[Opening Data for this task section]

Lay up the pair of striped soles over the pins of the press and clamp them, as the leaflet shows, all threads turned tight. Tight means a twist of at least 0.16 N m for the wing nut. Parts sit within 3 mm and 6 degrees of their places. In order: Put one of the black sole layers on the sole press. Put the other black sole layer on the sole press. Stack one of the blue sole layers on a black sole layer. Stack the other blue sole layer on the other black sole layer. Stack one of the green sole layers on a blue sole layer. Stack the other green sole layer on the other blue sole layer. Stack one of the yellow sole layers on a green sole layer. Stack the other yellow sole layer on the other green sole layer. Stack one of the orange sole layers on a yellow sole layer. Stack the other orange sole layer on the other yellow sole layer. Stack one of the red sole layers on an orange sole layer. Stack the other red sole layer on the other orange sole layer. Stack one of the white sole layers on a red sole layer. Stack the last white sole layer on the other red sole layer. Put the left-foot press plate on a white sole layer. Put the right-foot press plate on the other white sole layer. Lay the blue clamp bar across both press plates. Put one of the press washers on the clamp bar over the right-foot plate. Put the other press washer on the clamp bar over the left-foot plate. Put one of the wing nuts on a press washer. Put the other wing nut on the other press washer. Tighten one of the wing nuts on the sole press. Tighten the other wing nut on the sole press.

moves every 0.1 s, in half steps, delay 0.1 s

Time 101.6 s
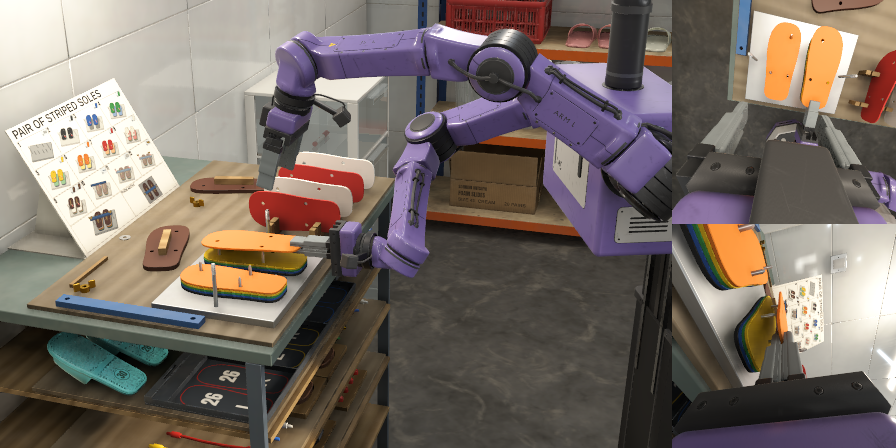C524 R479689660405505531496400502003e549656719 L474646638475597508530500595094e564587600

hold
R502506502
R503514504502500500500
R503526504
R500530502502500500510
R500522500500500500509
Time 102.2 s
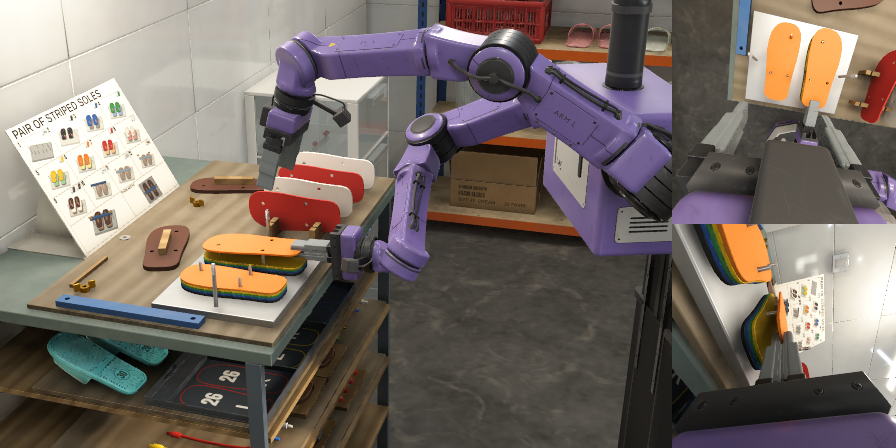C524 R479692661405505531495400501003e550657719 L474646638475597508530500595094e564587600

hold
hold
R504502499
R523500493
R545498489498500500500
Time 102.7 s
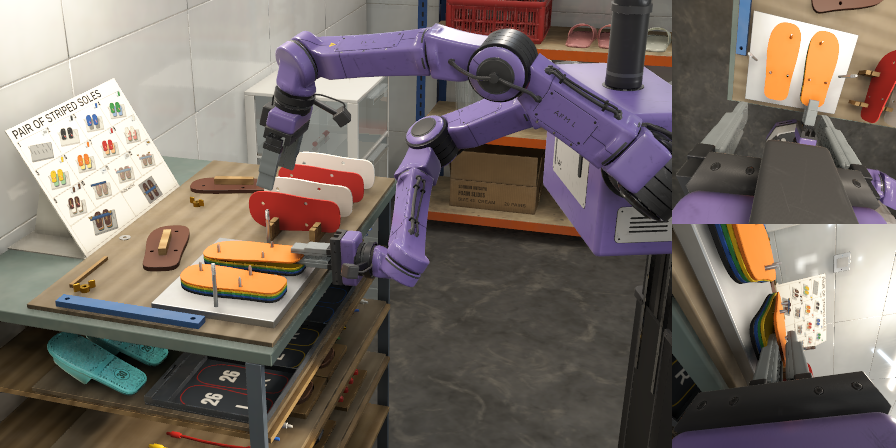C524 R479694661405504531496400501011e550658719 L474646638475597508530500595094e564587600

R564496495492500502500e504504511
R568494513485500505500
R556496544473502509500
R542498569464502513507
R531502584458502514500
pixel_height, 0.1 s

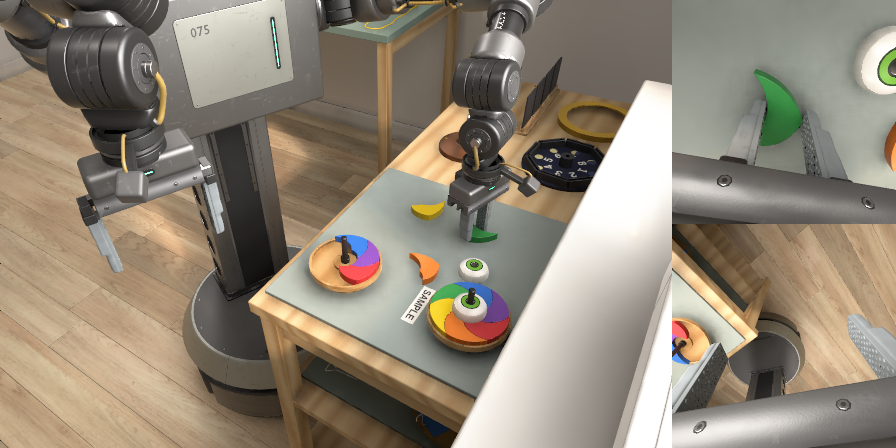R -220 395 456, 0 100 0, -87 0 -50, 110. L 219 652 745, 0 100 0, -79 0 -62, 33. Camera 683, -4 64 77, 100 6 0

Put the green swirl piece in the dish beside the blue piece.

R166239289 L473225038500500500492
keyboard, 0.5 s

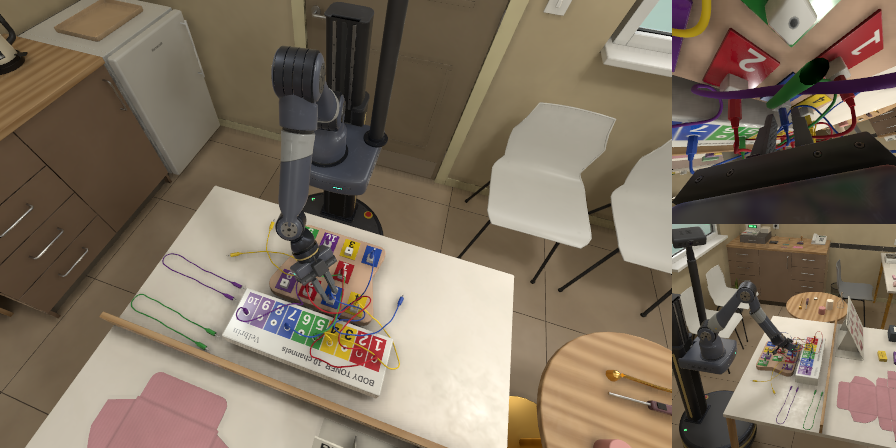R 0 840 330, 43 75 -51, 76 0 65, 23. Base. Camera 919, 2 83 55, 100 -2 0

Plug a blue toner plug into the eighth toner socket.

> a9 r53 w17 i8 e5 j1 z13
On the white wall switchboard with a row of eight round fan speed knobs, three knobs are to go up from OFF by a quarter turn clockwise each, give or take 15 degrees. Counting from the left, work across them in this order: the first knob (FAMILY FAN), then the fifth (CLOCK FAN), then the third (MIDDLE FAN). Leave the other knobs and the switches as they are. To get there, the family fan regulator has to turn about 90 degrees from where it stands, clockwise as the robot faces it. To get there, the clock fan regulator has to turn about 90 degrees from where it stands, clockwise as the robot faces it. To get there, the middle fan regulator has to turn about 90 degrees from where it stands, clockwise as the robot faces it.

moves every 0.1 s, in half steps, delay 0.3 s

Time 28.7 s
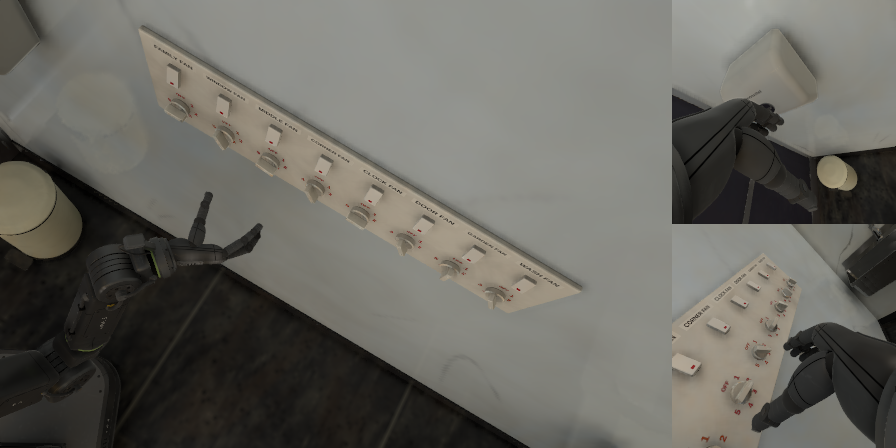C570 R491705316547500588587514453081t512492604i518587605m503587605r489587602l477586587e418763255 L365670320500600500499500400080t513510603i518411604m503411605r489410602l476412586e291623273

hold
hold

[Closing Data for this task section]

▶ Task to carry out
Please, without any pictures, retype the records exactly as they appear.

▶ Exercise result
Lay up the pair of striped soles over the pins of the press and clamp them, as the leaflet shows, all threads turned tight. Tight means a twist of at least 0.16 N m for the wing nut. Parts sit within 3 mm and 6 degrees of their places. In order: Put one of the black sole layers on the sole press. Put the other black sole layer on the sole press. Stack one of the blue sole layers on a black sole layer. Stack the other blue sole layer on the other black sole layer. Stack one of the green sole layers on a blue sole layer. Stack the other green sole layer on the other blue sole layer. Stack one of the yellow sole layers on a green sole layer. Stack the other yellow sole layer on the other green sole layer. Stack one of the orange sole layers on a yellow sole layer. Stack the other orange sole layer on the other yellow sole layer. Stack one of the red sole layers on an orange sole layer. Stack the other red sole layer on the other orange sole layer. Stack one of the white sole layers on a red sole layer. Stack the last white sole layer on the other red sole layer. Put the left-foot press plate on a white sole layer. Put the right-foot press plate on the other white sole layer. Lay the blue clamp bar across both press plates. Put one of the press washers on the clamp bar over the right-foot plate. Put the other press washer on the clamp bar over the left-foot plate. Put one of the wing nuts on a press washer. Put the other wing nut on the other press washer. Tighten one of the wing nuts on the sole press. Tighten the other wing nut on the sole press.

moves every 0.1 s, in half steps, delay 0.1 s

Time 101.6 s
C524 R479689660405505531496400502003e549656719 L474646638475597508530500595094e564587600

hold
R502506502
R503514504502500500500
R503526504
R500530502502500500510
R500522500500500500509
Time 102.2 s
C524 R479692661405505531495400501003e550657719 L474646638475597508530500595094e564587600

hold
hold
R504502499
R523500493
R545498489498500500500
Time 102.7 s
C524 R479694661405504531496400501011e550658719 L474646638475597508530500595094e564587600

R564496495492500502500e504504511
R568494513485500505500
R556496544473502509500
R542498569464502513507
R531502584458502514500
pixel_height, 0.1 s

R -220 395 456, 0 100 0, -87 0 -50, 110. L 219 652 745, 0 100 0, -79 0 -62, 33. Camera 683, -4 64 77, 100 6 0

Put the green swirl piece in the dish beside the blue piece.

R166239289 L473225038500500500492
keyboard, 0.5 s

R 0 840 330, 43 75 -51, 76 0 65, 23. Base. Camera 919, 2 83 55, 100 -2 0

Plug a blue toner plug into the eighth toner socket.

> a9 r53 w17 i8 e5 j1 z13
On the white wall switchboard with a row of eight round fan speed knobs, three knobs are to go up from OFF by a quarter turn clockwise each, give or take 15 degrees. Counting from the left, work across them in this order: the first knob (FAMILY FAN), then the fifth (CLOCK FAN), then the third (MIDDLE FAN). Leave the other knobs and the switches as they are. To get there, the family fan regulator has to turn about 90 degrees from where it stands, clockwise as the robot faces it. To get there, the clock fan regulator has to turn about 90 degrees from where it stands, clockwise as the robot faces it. To get there, the middle fan regulator has to turn about 90 degrees from where it stands, clockwise as the robot faces it.

moves every 0.1 s, in half steps, delay 0.3 s

Time 28.7 s
C570 R491705316547500588587514453081t512492604i518587605m503587605r489587602l477586587e418763255 L365670320500600500499500400080t513510603i518411604m503411605r489410602l476412586e291623273

hold
hold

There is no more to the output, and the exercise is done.